So, if in this process we determine the average time to solve a block as a pool is 1 minute.... And we determine for a given miner the average time to solve a share is 45 seconds... What are really saying?
We are saying that about the same amount of times that the pool solves a block in 30 seconds, they also solve it in 1 minute 30 seconds.
We are also saying that about the same amount of times we solve a share in 30 seconds, we do so in 60 seconds.
Block [0=====15=====30=====45=====60=====75=====90=====105=====120]
Share [0=====15=====30=====45=====60=====75=====90]
So here's a way to think of it - the block solve will fall somewhere along that range, and the share will solve somewhere along its range, at random.
I hope what you're trying to say is that p
share(t)=const. and p
block(t)=const., this is correct. But to represent that, your scale would have to go all the way to infinity.
On any given go around, i could easily solve a share first, in fact in this case that will happen more times than not. But MANY times, the block will be solved first, and I will get nothing. This is the loss we are talking about.
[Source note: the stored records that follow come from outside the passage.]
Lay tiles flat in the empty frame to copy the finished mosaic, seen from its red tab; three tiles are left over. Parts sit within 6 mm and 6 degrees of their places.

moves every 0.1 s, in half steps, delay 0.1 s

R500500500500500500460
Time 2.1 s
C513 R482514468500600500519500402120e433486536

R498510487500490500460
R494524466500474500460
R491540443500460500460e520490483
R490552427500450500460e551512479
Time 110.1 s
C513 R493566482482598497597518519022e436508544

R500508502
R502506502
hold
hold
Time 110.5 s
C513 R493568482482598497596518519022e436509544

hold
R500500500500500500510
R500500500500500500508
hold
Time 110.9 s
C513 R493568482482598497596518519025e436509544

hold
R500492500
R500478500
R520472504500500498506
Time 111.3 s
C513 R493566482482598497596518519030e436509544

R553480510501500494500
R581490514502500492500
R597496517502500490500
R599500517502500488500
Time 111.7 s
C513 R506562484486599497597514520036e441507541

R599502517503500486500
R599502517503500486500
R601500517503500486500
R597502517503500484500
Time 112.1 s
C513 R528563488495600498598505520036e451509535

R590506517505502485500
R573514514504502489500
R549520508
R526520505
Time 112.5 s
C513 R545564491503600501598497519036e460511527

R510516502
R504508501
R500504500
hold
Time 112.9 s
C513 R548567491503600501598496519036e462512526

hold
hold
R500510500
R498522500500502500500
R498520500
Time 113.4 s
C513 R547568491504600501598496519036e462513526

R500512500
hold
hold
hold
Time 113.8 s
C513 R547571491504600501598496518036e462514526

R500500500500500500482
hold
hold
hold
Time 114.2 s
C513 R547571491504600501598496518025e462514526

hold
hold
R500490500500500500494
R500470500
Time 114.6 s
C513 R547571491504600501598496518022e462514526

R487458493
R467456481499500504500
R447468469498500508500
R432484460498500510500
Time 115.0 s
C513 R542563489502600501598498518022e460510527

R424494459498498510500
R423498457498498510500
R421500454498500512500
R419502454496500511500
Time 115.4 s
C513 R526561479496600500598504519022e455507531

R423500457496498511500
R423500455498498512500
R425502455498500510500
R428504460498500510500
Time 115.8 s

The work I did means nothing, it is not counted by the pool and credited as such. This loss is present in every crypto currency, but it doesn't really become a serious issue until you have these coins that are so easy that we find blocks in seconds and minutes.
But, we can combat this with a smaller diff. Imagine the same scenario, but I lower my diff such that I solve a share on an average of 30 seconds.
Block [0=====15=====30=====45=====60=====75=====90=====105=====120]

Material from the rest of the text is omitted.